Les heures à prendre en compte pour l'appréciation de l'ancienneté sont :
– les heures de travail effectif effectuées pendant la période de référence ;
– les heures assimilées aux heures de travail effectif limitativement énumérées ci-après :–– les heures chômées payées à l'occasion des jours fériés, congés pour événements familiaux, congés de naissance et d'adoption, d'intempéries et d'activité partielle ;–– les heures chômées du fait du fait de maternité, de maladie ou d'accident indemnisées ou non ;–– les heures restant à courir jusqu'au terme initialement prévu, en cas d'interruption de mission avant l'échéance du contrat du fait de l'entreprise utilisatrice, lorsque l'entreprise de travail temporaire n'a pas été en mesure de proposer une nouvelle mission au sens de l'article L. 1251-26 du code du travail ;–– les heures correspondant à des contrats de mission-formation dans les conditions réglementaires et conventionnelles relatives à la formation professionnelle continue ;–– les heures correspondant à des congés de formation syndicale, économique et sociale, de formation prud'homale, de formation de cadres et d'animateurs pour la jeunesse ;–– les heures rémunérées pour l'exercice de tous mandats de représentation du personnel ou syndical y compris dans des organismes non liés à la branche, ainsi que pour les commissions paritaires et les commissions mixtes de la profession.
Durant le ou les congés de formation économique sociale ou syndicale, le salarié intérimaire est titulaire d'un contrat de mission formation tel que prévu à l'article L. 1251-57 du code du travail.
Le salarié intérimaire bénéficiaire du ou des congés de formation économique sociale et syndicale perçoit une rémunération versée par l'employeur selon les modalités fixées à l'article L. 2145-6 du code du travail.
La durée totale des congés de formation économique sociale et syndicale pris dans l'année est au maximum de :
– douze jours pour les salariés intérimaires ;
– dix-huit jours pour les salariés appelés à exercer des fonctions syndicales et les animateurs des stages et sessions.
Le présent accord est conclu pour une durée indéterminée et entre en vigueur à sa date de signature.

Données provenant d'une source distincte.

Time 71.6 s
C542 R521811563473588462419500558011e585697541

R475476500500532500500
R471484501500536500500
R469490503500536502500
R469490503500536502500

En application de l'article L. 2261-23-1 du code du travail, les parties signataires conviennent que le contenu du présent accord ne justifie pas de prévoir des stipulations spécifiques aux entreprises de moins de 50 salariés, visées à l'article L. 2232-10-1 du code du travail.
Le présent accord sera suivi annuellement par les partenaires sociaux de la branche au sein de la CPPNI.
Le présent accord peut être révisé conformément aux dispositions de l'article L. 2261-7 du code du travail.
Il peut être dénoncé dans les conditions prévues aux articles L. 2261-10 et suivants du code du travail.
Le présent accord fera l'objet des formalités de dépôt dans les conditions prévues aux articles L. 2231-6, L. 2261-1 et D. 2231-2 du code du travail ainsi que des formalités nécessaires à son extension.